In the heart of New York City's vibrant music scene, I found myself immersed in the world of record production and artist management. I worked at major labels, wrote songs that ended up in tv shows, promoted hundreds of concerts, and eventually ran my own independent record label. Those days, I was consumed by the rhythm and melodies of the artists I worked with. Music was our canvas, and every song was a story waiting to be told through production, art, videos, and more. It was a thrilling time, especially the fan response which even included some lyrics tattoos.
During the last few years of working in music, I co-founded a men’s accessories and home goods company called GNTLMN. I helped co-design products with talented artisans who handmade each item in short runs. As I collaborated with these artisans, I was drawn to the stories behind their craft—their heritage, the sweat and soul they poured into each piece. The art of creation, a theme persistently emerging in my narrative, once again became my muse. Crafting documentaries and photo essays to capture these tales felt like breathing life into artistry and some even ended up featured by GQ Magazine. Each of our products sold out and things went well until my co-founder got a great job offer he could not refuse and we sunset the company.

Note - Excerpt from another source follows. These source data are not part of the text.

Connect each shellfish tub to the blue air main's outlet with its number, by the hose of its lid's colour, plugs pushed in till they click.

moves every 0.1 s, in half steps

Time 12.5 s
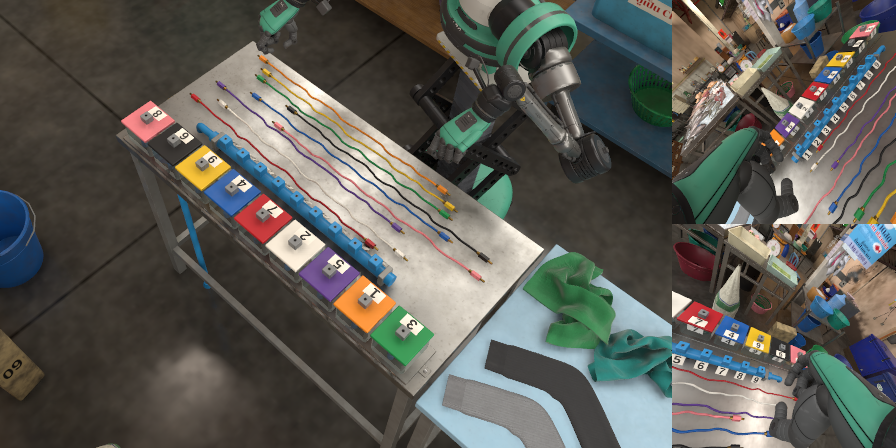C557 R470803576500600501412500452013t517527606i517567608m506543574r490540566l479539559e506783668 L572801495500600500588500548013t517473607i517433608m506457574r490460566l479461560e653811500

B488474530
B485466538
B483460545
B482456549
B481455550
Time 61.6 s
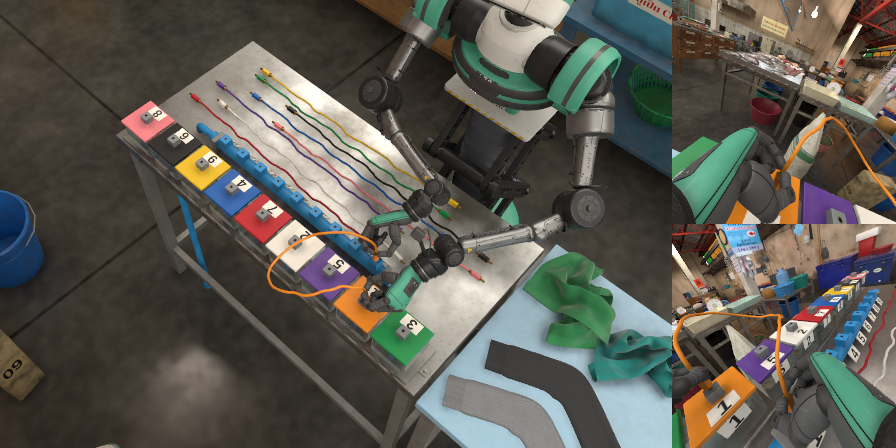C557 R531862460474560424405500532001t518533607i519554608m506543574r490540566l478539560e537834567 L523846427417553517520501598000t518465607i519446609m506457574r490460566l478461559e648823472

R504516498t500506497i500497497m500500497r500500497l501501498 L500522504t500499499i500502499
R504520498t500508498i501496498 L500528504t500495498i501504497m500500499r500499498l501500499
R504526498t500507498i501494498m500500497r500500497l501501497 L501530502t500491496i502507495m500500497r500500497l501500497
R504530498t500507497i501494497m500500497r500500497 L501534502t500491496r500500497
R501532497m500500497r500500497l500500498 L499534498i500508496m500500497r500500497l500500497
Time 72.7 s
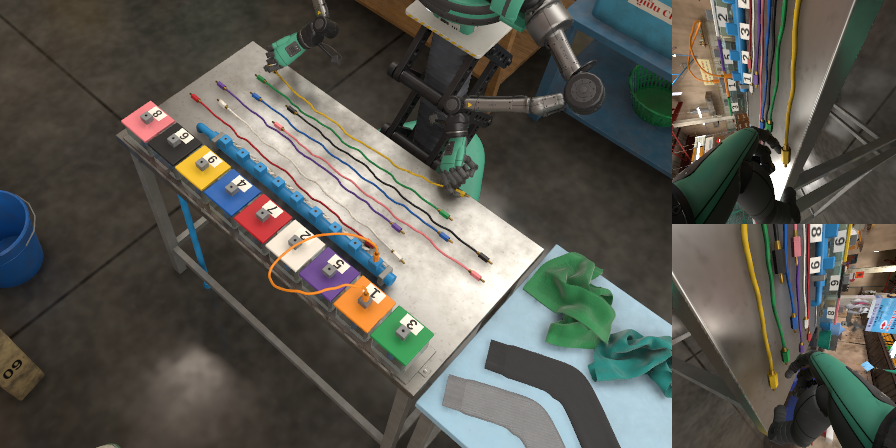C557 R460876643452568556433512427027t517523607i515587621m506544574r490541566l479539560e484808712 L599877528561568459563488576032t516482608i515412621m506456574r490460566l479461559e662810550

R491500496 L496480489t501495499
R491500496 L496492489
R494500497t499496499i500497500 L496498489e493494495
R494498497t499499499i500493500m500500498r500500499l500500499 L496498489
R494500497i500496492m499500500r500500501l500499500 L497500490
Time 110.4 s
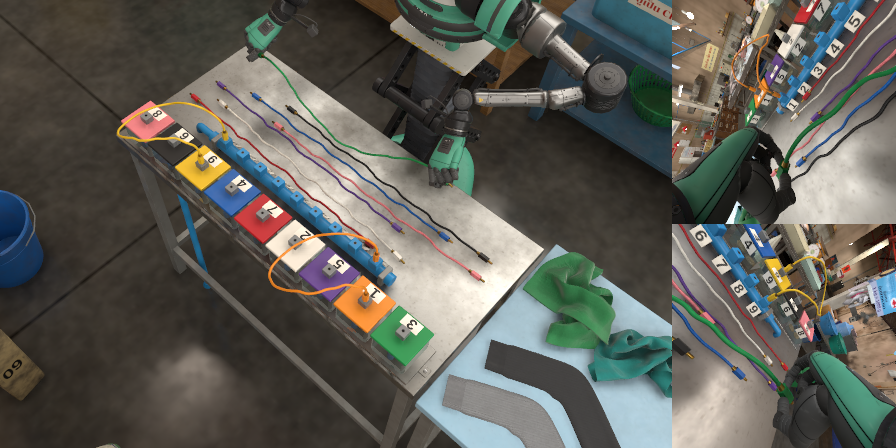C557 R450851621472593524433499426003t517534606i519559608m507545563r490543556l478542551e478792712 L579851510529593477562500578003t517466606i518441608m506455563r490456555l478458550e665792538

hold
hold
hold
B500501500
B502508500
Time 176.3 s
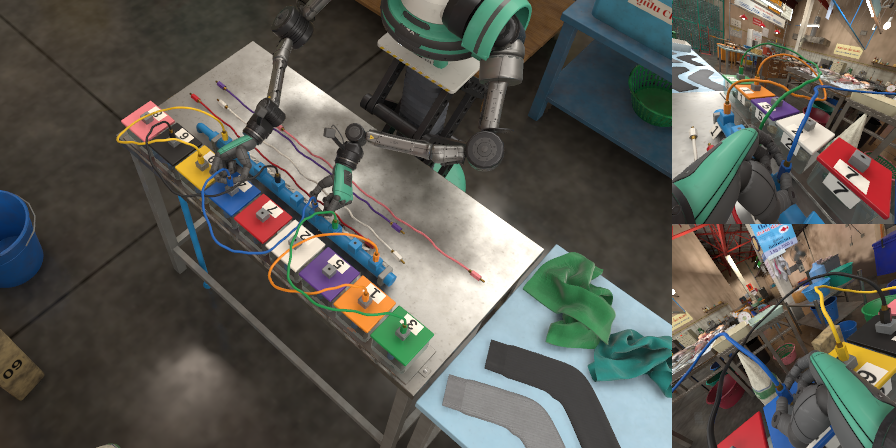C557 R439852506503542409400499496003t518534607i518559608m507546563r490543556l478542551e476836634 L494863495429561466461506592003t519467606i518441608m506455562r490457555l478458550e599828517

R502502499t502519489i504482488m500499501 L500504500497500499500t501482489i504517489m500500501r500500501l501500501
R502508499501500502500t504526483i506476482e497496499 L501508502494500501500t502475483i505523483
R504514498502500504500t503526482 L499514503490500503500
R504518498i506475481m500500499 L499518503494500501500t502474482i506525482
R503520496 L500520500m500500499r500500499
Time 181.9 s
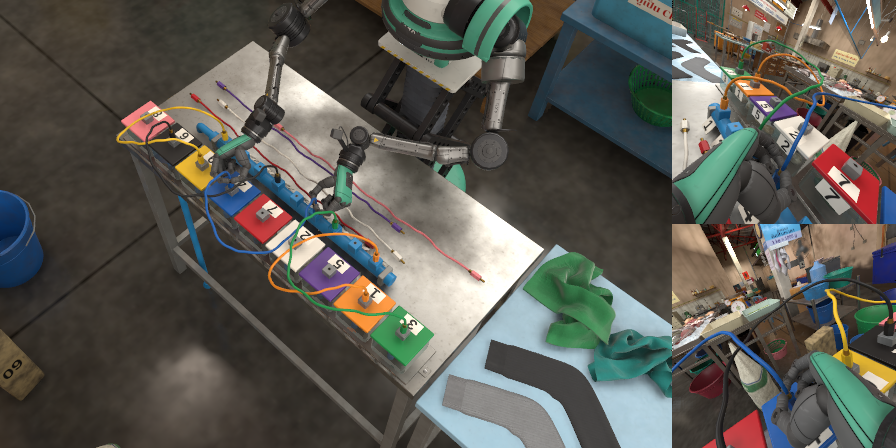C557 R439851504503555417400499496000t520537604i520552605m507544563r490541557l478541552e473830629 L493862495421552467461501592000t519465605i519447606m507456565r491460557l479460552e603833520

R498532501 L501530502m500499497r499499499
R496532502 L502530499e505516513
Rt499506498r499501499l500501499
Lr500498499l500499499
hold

At the time we ended GNTLMN, I was still very active in the music business, but I was also getting close to burned out on the work culture in this field so I decided to step away from my music company for a period and take some time to travel and recharge. During this period I fell headfirst into photography, albeit unplanned, which resulted in my first photography project One of Many. I’ve described this period in detail in Process 082, including how it resulted in my first-ever sponsorship from the good folks at Squarespace. In a beautiful full-circle moment, Squarespace recently came on board to help support Process as well.
It was never my plan to become a professional photographer but as I continued to follow my curiosity about people and stories it became my way of understanding and connecting to the world. My ultimate creative language. I found myself capturing the essence of individuals—their stories, expressions, and emotions. With every click of the shutter, I aimed to unearth stories that lingered beneath the surface. This time, though different in medium, the underlying theme was unmistakable: I was an observer, a storyteller, a conduit for the narratives that yearned to be shared.
One more story. Some years prior to my photography career the team at WeTransfer invited me to curate a series of nearly 600 visual artists whose work would be showcased. A few years later, after establishing myself as a photographer, I was invited by the International Center of Photography to create and curate an ongoing exhibition to highlight new voices in photography*. Once again I found myself digging deep for interesting stories, curating the work of over 300 photographers, and collaborating on the best way to present it to the world.
While all my pursuits seemed like disparate chapters to me, in hindsight, a clear through line emerged—one that tied them all together. Through music, design, and photography, I was on a constant quest to discover and amplify stories that resonated with authenticity. I was drawn to the intricate details, the raw emotions, and the connections that breathe life into our experiences.
Yet, as I embarked on each new endeavor, there were moments of self-doubt. There were times when I felt like I was adrift, floating from one pursuit to the next without a concrete path, in stark contrast to my friends who pursued a career with focus. At this stage, they had been promoted several times, or built out their own companies, and here I was still starting over every few years. The transition from music to design to photography was not linear, and it left me questioning whether my journey was simply a chaotic dance rather than a focused progression.
But here's the beauty of retrospect: those moments of uncertainty were essential. They were the pivots that eventually led me to discover my true through line. It was in reflecting on my seemingly disparate pursuits that I found a common thread—a deep-rooted desire to unearth the stories that often remained untold. In each chapter, each role was a manifestation of this unwavering passion.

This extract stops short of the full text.